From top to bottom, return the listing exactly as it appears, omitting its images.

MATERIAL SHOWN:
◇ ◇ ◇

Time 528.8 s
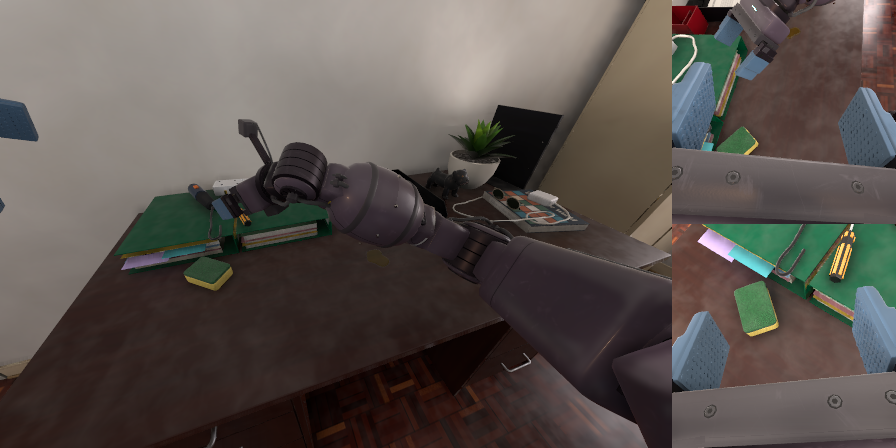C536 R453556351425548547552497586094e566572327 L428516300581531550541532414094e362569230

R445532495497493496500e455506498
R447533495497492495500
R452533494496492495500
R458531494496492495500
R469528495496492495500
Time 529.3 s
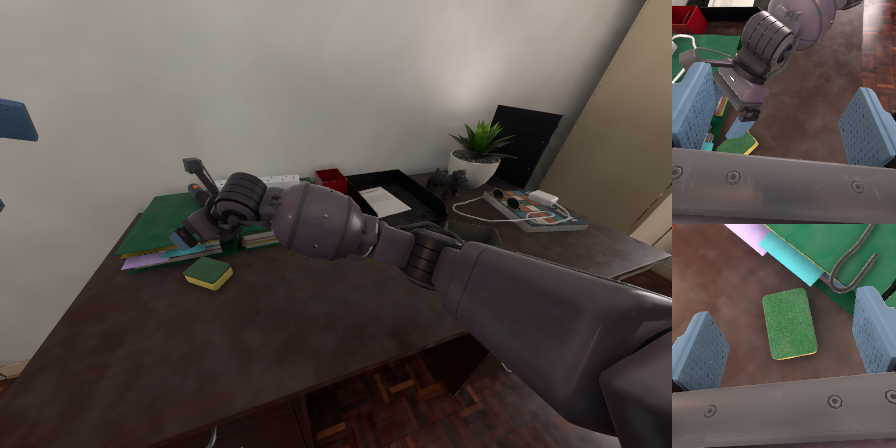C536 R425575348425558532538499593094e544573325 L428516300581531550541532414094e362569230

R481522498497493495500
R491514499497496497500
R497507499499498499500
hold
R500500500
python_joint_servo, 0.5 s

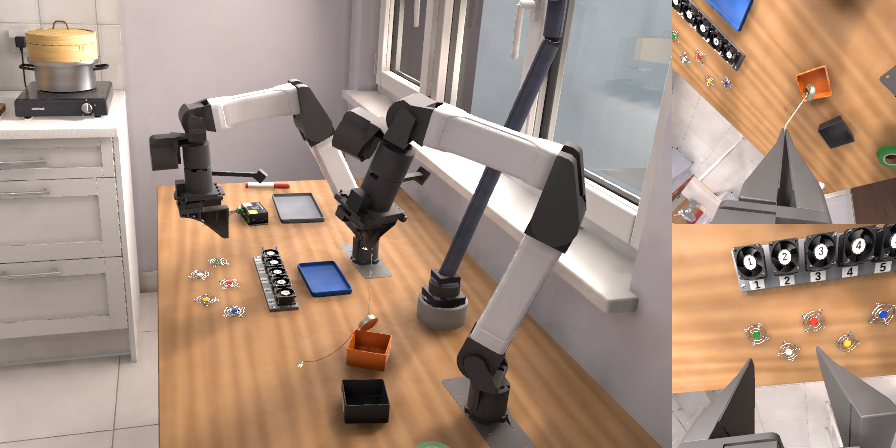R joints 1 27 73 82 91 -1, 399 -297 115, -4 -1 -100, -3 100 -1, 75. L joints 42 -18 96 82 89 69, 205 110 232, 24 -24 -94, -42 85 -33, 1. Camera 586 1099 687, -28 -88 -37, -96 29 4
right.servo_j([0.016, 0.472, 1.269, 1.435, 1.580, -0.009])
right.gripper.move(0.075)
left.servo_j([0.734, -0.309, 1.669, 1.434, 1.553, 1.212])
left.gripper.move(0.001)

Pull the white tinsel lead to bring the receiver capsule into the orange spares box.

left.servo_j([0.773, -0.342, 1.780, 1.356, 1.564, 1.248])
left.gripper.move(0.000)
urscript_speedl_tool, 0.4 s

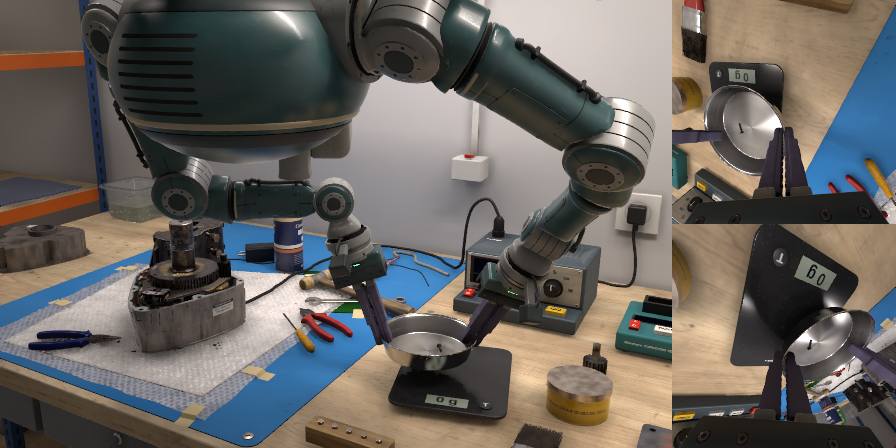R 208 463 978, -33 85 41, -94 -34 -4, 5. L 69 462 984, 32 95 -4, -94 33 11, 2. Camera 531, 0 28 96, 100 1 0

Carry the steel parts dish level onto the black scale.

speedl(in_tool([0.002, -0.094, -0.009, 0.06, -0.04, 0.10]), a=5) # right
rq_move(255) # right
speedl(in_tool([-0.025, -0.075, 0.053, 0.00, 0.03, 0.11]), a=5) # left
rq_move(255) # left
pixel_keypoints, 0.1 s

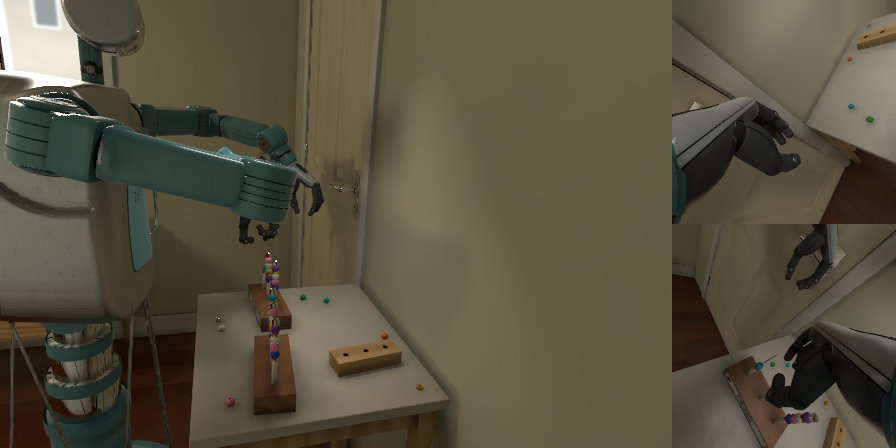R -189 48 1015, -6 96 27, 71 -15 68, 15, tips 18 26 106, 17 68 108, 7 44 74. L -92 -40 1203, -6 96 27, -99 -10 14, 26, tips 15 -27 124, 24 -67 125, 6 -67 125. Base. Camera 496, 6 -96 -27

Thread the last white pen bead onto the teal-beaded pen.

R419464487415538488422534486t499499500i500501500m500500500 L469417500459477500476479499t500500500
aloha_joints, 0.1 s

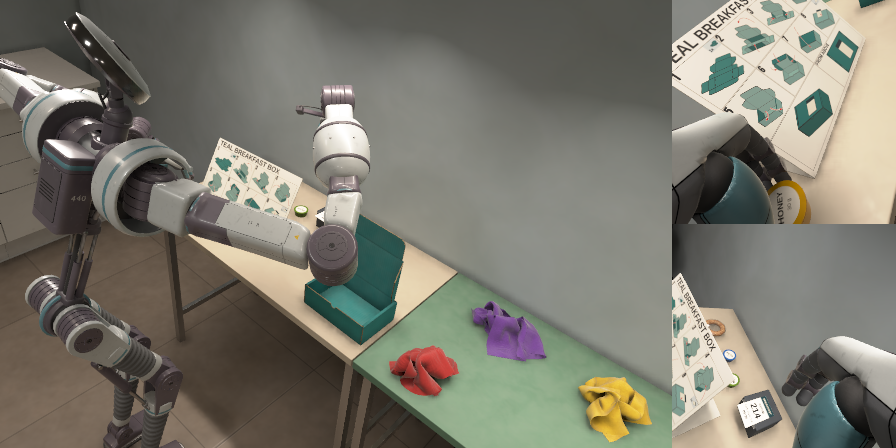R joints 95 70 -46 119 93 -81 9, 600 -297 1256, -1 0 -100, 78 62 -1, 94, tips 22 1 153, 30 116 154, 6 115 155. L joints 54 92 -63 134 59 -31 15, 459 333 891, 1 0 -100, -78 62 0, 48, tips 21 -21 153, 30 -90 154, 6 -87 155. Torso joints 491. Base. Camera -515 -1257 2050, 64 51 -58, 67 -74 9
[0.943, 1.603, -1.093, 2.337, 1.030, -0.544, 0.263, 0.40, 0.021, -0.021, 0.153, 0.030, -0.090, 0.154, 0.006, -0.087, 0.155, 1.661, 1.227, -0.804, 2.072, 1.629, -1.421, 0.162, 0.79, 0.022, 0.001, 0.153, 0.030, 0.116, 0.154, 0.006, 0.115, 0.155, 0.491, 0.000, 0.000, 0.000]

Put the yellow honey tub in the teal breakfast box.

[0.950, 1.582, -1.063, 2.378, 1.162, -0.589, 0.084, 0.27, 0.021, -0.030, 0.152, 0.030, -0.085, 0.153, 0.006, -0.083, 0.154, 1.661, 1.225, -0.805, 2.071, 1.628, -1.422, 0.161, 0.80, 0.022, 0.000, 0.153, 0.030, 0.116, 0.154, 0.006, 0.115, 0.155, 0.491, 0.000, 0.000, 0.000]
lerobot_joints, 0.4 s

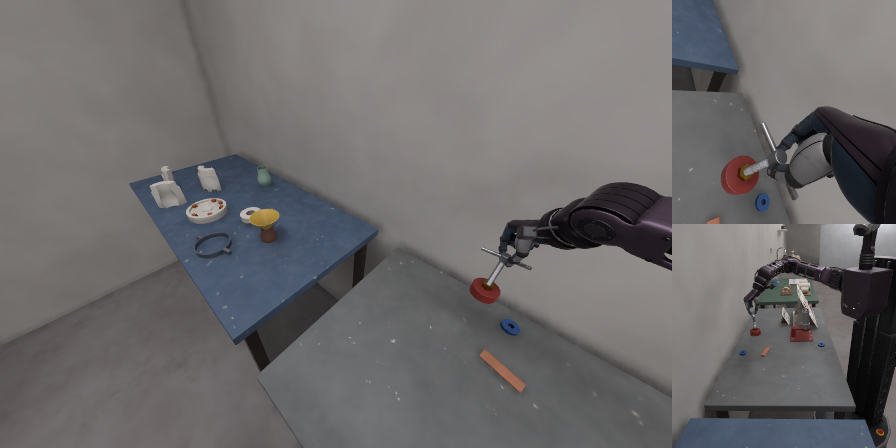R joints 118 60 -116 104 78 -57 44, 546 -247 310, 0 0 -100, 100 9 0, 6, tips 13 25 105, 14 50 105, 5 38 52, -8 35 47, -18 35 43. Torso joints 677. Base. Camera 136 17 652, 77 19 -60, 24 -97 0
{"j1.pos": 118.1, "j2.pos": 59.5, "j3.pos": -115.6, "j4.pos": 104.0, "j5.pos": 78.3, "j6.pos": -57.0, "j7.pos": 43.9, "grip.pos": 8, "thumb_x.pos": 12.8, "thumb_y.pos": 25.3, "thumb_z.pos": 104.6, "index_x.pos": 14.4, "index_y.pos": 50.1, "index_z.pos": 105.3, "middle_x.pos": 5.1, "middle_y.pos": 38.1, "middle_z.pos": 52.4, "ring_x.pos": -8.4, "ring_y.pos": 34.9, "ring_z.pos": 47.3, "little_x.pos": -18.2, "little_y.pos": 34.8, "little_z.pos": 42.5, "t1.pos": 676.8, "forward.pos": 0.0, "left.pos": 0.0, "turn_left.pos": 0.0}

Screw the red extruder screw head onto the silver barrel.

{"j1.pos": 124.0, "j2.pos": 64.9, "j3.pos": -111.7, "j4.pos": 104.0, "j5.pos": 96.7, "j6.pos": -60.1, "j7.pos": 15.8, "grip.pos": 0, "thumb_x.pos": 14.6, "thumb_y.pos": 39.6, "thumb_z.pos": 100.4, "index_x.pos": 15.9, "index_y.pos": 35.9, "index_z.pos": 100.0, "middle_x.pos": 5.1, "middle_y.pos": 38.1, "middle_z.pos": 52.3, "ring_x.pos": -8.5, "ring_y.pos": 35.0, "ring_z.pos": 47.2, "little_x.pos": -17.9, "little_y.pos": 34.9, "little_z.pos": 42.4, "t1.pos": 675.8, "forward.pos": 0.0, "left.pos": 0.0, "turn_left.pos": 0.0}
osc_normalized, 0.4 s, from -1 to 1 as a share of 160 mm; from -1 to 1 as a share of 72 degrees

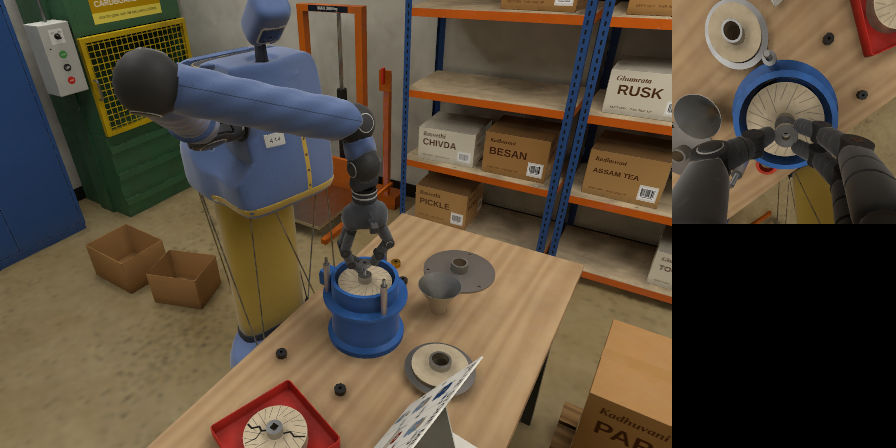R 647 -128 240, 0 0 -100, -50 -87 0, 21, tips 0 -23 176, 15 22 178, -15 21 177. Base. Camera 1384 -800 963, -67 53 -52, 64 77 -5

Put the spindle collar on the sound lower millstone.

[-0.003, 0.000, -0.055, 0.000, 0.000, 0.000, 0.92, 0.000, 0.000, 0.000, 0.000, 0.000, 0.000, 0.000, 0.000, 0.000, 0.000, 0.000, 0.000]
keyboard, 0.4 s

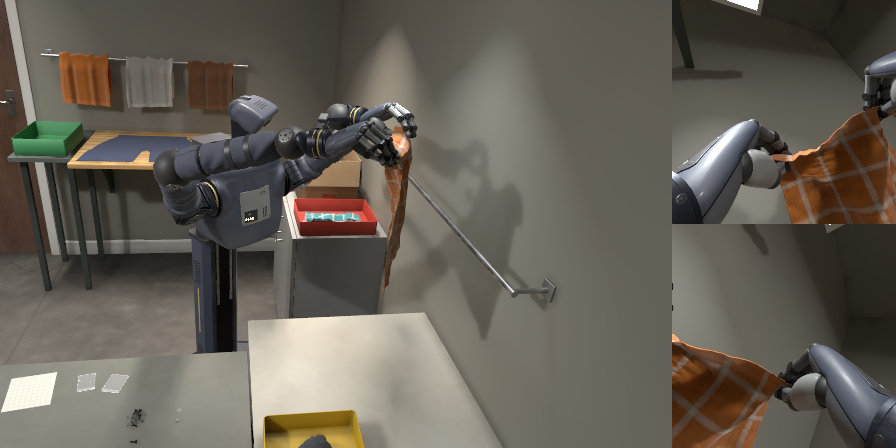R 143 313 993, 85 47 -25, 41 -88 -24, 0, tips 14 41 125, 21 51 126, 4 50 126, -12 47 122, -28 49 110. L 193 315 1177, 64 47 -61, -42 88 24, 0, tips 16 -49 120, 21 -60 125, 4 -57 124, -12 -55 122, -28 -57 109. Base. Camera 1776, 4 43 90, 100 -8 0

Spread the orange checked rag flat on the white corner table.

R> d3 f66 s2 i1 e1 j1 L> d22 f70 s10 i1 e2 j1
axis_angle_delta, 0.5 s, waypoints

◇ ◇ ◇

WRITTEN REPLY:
Time 528.8 s
C536 R453556351425548547552497586094e566572327 L428516300581531550541532414094e362569230

R445532495497493496500e455506498
R447533495497492495500
R452533494496492495500
R458531494496492495500
R469528495496492495500
Time 529.3 s
C536 R425575348425558532538499593094e544573325 L428516300581531550541532414094e362569230

R481522498497493495500
R491514499497496497500
R497507499499498499500
hold
R500500500
python_joint_servo, 0.5 s

R joints 1 27 73 82 91 -1, 399 -297 115, -4 -1 -100, -3 100 -1, 75. L joints 42 -18 96 82 89 69, 205 110 232, 24 -24 -94, -42 85 -33, 1. Camera 586 1099 687, -28 -88 -37, -96 29 4
right.servo_j([0.016, 0.472, 1.269, 1.435, 1.580, -0.009])
right.gripper.move(0.075)
left.servo_j([0.734, -0.309, 1.669, 1.434, 1.553, 1.212])
left.gripper.move(0.001)

Pull the white tinsel lead to bring the receiver capsule into the orange spares box.

left.servo_j([0.773, -0.342, 1.780, 1.356, 1.564, 1.248])
left.gripper.move(0.000)
urscript_speedl_tool, 0.4 s

R 208 463 978, -33 85 41, -94 -34 -4, 5. L 69 462 984, 32 95 -4, -94 33 11, 2. Camera 531, 0 28 96, 100 1 0

Carry the steel parts dish level onto the black scale.

speedl(in_tool([0.002, -0.094, -0.009, 0.06, -0.04, 0.10]), a=5) # right
rq_move(255) # right
speedl(in_tool([-0.025, -0.075, 0.053, 0.00, 0.03, 0.11]), a=5) # left
rq_move(255) # left
pixel_keypoints, 0.1 s

R -189 48 1015, -6 96 27, 71 -15 68, 15, tips 18 26 106, 17 68 108, 7 44 74. L -92 -40 1203, -6 96 27, -99 -10 14, 26, tips 15 -27 124, 24 -67 125, 6 -67 125. Base. Camera 496, 6 -96 -27

Thread the last white pen bead onto the teal-beaded pen.

R419464487415538488422534486t499499500i500501500m500500500 L469417500459477500476479499t500500500
aloha_joints, 0.1 s

R joints 95 70 -46 119 93 -81 9, 600 -297 1256, -1 0 -100, 78 62 -1, 94, tips 22 1 153, 30 116 154, 6 115 155. L joints 54 92 -63 134 59 -31 15, 459 333 891, 1 0 -100, -78 62 0, 48, tips 21 -21 153, 30 -90 154, 6 -87 155. Torso joints 491. Base. Camera -515 -1257 2050, 64 51 -58, 67 -74 9
[0.943, 1.603, -1.093, 2.337, 1.030, -0.544, 0.263, 0.40, 0.021, -0.021, 0.153, 0.030, -0.090, 0.154, 0.006, -0.087, 0.155, 1.661, 1.227, -0.804, 2.072, 1.629, -1.421, 0.162, 0.79, 0.022, 0.001, 0.153, 0.030, 0.116, 0.154, 0.006, 0.115, 0.155, 0.491, 0.000, 0.000, 0.000]

Put the yellow honey tub in the teal breakfast box.

[0.950, 1.582, -1.063, 2.378, 1.162, -0.589, 0.084, 0.27, 0.021, -0.030, 0.152, 0.030, -0.085, 0.153, 0.006, -0.083, 0.154, 1.661, 1.225, -0.805, 2.071, 1.628, -1.422, 0.161, 0.80, 0.022, 0.000, 0.153, 0.030, 0.116, 0.154, 0.006, 0.115, 0.155, 0.491, 0.000, 0.000, 0.000]
lerobot_joints, 0.4 s

R joints 118 60 -116 104 78 -57 44, 546 -247 310, 0 0 -100, 100 9 0, 6, tips 13 25 105, 14 50 105, 5 38 52, -8 35 47, -18 35 43. Torso joints 677. Base. Camera 136 17 652, 77 19 -60, 24 -97 0
{"j1.pos": 118.1, "j2.pos": 59.5, "j3.pos": -115.6, "j4.pos": 104.0, "j5.pos": 78.3, "j6.pos": -57.0, "j7.pos": 43.9, "grip.pos": 8, "thumb_x.pos": 12.8, "thumb_y.pos": 25.3, "thumb_z.pos": 104.6, "index_x.pos": 14.4, "index_y.pos": 50.1, "index_z.pos": 105.3, "middle_x.pos": 5.1, "middle_y.pos": 38.1, "middle_z.pos": 52.4, "ring_x.pos": -8.4, "ring_y.pos": 34.9, "ring_z.pos": 47.3, "little_x.pos": -18.2, "little_y.pos": 34.8, "little_z.pos": 42.5, "t1.pos": 676.8, "forward.pos": 0.0, "left.pos": 0.0, "turn_left.pos": 0.0}

Screw the red extruder screw head onto the silver barrel.

{"j1.pos": 124.0, "j2.pos": 64.9, "j3.pos": -111.7, "j4.pos": 104.0, "j5.pos": 96.7, "j6.pos": -60.1, "j7.pos": 15.8, "grip.pos": 0, "thumb_x.pos": 14.6, "thumb_y.pos": 39.6, "thumb_z.pos": 100.4, "index_x.pos": 15.9, "index_y.pos": 35.9, "index_z.pos": 100.0, "middle_x.pos": 5.1, "middle_y.pos": 38.1, "middle_z.pos": 52.3, "ring_x.pos": -8.5, "ring_y.pos": 35.0, "ring_z.pos": 47.2, "little_x.pos": -17.9, "little_y.pos": 34.9, "little_z.pos": 42.4, "t1.pos": 675.8, "forward.pos": 0.0, "left.pos": 0.0, "turn_left.pos": 0.0}
osc_normalized, 0.4 s, from -1 to 1 as a share of 160 mm; from -1 to 1 as a share of 72 degrees

R 647 -128 240, 0 0 -100, -50 -87 0, 21, tips 0 -23 176, 15 22 178, -15 21 177. Base. Camera 1384 -800 963, -67 53 -52, 64 77 -5

Put the spindle collar on the sound lower millstone.

[-0.003, 0.000, -0.055, 0.000, 0.000, 0.000, 0.92, 0.000, 0.000, 0.000, 0.000, 0.000, 0.000, 0.000, 0.000, 0.000, 0.000, 0.000, 0.000]
keyboard, 0.4 s

R 143 313 993, 85 47 -25, 41 -88 -24, 0, tips 14 41 125, 21 51 126, 4 50 126, -12 47 122, -28 49 110. L 193 315 1177, 64 47 -61, -42 88 24, 0, tips 16 -49 120, 21 -60 125, 4 -57 124, -12 -55 122, -28 -57 109. Base. Camera 1776, 4 43 90, 100 -8 0

Spread the orange checked rag flat on the white corner table.

R> d3 f66 s2 i1 e1 j1 L> d22 f70 s10 i1 e2 j1
axis_angle_delta, 0.5 s, waypoints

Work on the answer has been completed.